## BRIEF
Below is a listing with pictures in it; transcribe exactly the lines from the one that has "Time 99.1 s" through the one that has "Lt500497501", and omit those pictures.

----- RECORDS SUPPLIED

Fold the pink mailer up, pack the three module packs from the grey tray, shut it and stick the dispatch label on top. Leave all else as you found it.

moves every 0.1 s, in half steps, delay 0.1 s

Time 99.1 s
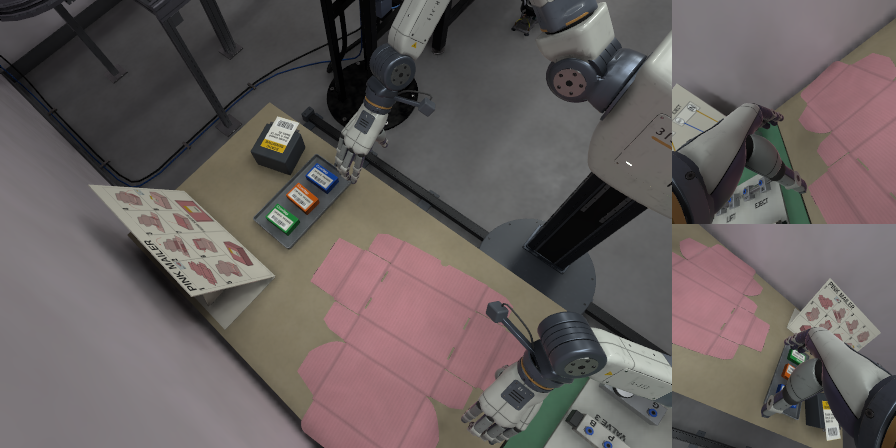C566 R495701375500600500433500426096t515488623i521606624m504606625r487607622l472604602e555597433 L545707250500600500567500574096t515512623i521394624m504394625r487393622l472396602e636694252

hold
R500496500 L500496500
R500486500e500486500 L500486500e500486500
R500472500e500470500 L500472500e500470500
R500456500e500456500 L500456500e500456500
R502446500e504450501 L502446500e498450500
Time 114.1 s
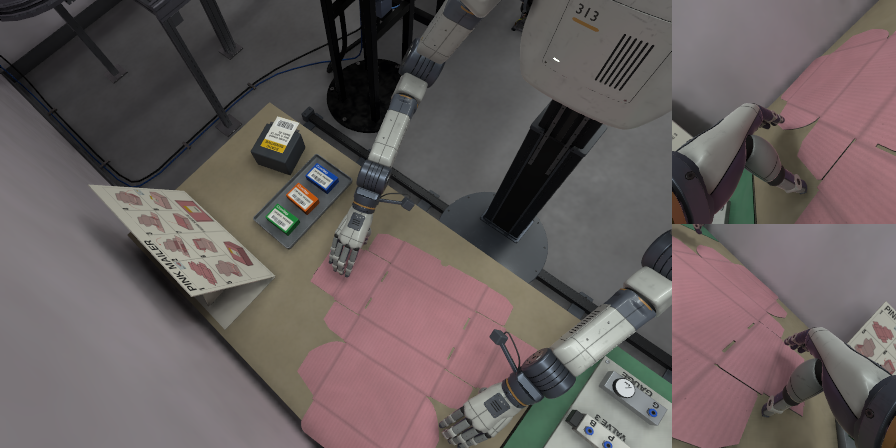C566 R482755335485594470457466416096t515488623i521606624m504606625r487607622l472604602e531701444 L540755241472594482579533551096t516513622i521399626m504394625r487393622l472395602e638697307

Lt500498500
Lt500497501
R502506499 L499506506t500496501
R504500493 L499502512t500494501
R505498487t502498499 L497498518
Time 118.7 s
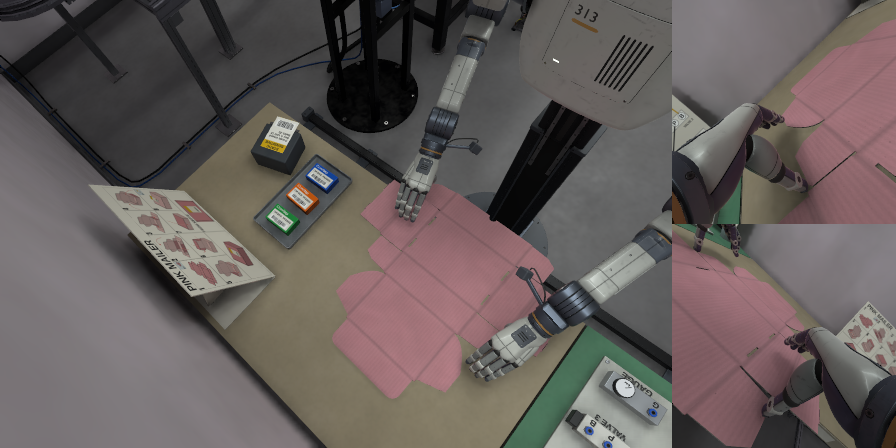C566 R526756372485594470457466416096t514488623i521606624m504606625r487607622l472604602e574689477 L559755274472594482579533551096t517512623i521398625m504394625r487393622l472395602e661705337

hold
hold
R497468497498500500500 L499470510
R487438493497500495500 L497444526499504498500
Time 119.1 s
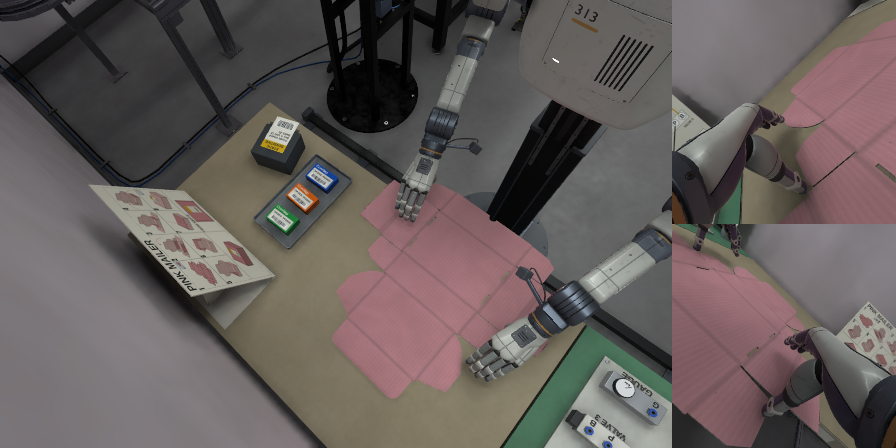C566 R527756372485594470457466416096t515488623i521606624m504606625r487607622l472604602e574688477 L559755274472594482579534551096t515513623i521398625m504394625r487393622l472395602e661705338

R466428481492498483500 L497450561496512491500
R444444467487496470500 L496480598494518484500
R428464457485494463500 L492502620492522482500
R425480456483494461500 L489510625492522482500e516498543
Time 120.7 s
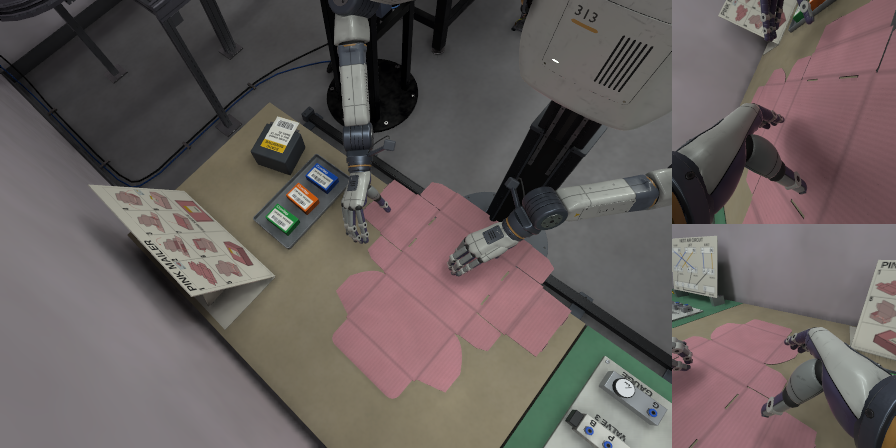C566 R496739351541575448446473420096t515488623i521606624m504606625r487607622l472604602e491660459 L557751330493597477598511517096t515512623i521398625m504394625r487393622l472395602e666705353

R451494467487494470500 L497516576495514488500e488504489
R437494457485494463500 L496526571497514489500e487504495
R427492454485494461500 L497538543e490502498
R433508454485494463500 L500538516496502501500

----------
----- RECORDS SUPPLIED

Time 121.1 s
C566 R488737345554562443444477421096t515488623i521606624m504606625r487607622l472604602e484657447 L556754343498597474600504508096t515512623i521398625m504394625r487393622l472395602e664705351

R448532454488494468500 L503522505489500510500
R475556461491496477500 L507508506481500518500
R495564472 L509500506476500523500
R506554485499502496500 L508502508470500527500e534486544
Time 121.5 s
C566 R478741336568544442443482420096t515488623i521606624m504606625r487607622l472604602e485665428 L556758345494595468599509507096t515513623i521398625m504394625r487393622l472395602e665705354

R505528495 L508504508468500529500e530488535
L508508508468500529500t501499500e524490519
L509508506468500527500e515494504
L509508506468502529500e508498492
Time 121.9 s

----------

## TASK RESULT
Time 99.1 s
C566 R495701375500600500433500426096t515488623i521606624m504606625r487607622l472604602e555597433 L545707250500600500567500574096t515512623i521394624m504394625r487393622l472396602e636694252

hold
R500496500 L500496500
R500486500e500486500 L500486500e500486500
R500472500e500470500 L500472500e500470500
R500456500e500456500 L500456500e500456500
R502446500e504450501 L502446500e498450500
Time 114.1 s
C566 R482755335485594470457466416096t515488623i521606624m504606625r487607622l472604602e531701444 L540755241472594482579533551096t516513622i521399626m504394625r487393622l472395602e638697307

Lt500498500
Lt500497501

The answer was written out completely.